Wapinski talked to the dog for ten minutes without trying to move closer. A warden’s assistant came into the kennel room, saw Wap, said, “Are you nuts? That little bastard bit me the first day—”
“Sssshh.” Wap had risen when the boy came, though he had not removed his eyes from the dog. Now he backed out of the stall and re-latched the door. The pup flew at him, snapping his teeth just as Bobby pulled his hands out. “What’s his story?”
“I don’t know,” the assistant said. “They found him and two others downtown in a box. You know them hick farmers all a time bringin dogs to town, dumpin em in front of the stores and figu
ring town people’ll just give em homes.”
“That right?”
“Yeah. We end up destroying three-quarters of em. That one’s goin next. If I’d had my way, they woulda injected im the first day we got im.”
“When are you going to kill him?” Wapinski asked.
“Friday. Maybe.”
“He got a name?”
“Yeah. Jerk.”
“Hmm ... Jer ... Joe ... Josh.”
“What?”
“I’ll take him. His name is Josh.”
“Hey, RJ,” Joe Akins said over the phone. He was a college friend of Wapinski’s who had stayed in school, had graduated in June ’67 as Wapinski would have had he remained. “Half dozen of us from our class are going back to the house for a party,” Akins told him.

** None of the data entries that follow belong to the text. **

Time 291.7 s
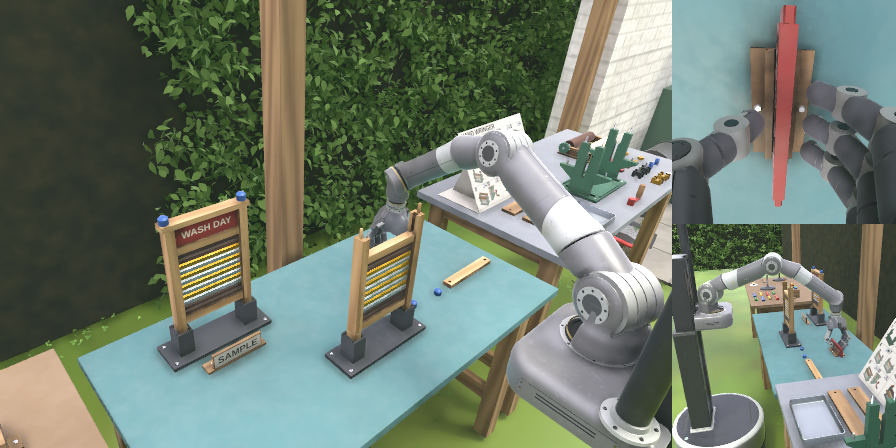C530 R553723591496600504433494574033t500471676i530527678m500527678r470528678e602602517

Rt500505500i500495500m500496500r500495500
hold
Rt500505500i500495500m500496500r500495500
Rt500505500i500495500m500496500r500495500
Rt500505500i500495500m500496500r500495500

Wapinski looked at Cheryl’s back as she washed the dinner dishes. Brian was reading the paper. They had barely spoken to him since he’d brought Josh home. “Geez, Joe,” Wapinski said. He massaged Josh’s ears. The pup almost purred. “I haven’t been there since ... shit, it’s three and a half years!” Josh nuzzled his head against Bobby’s leg.
“That’s okay, RJ,” Akins said. “The guys who are going back are all guys we graduated wit—ah, I mean, you know, guys we pledged with.”
Lights shown from the open door of the fraternity house and from the basement windows. The rest of the house was dark. Wapinski slowed his car. Music blasted from the cellar barroom, up through the house, out into the sticky evening air. Wapinski parked the Mustang half a block away, left Josh curled up in the passenger bucket on the sleeping bag, walked in the shadows from tree to tree up the side of the street opposite from the house. Cars were parked in all directions, both sides of the street, up the side roads. Big party, he thought. He stood against the trunk of a large maple across from the house. The music was so loud he could feel vibrations in the ground. I should have met Akins somewhere, come with him, he thought. He lit a cigarette, took a deep drag, caressed his lighter. There was someone upstairs in the house. He knew it, felt it. Two barefoot coeds in cutoff shorts and T-shirts came down the inner stairs. Through the open door he watched them emerge from the darkness, walk across the large hall, disappear into the depth of the house. A man emerged from the dark stairs to the upper floor. Wapinski felt a pang of bitterness. He walked back to his car, grabbed a pint bottle from the back seat, patted Josh, returned to his observation post.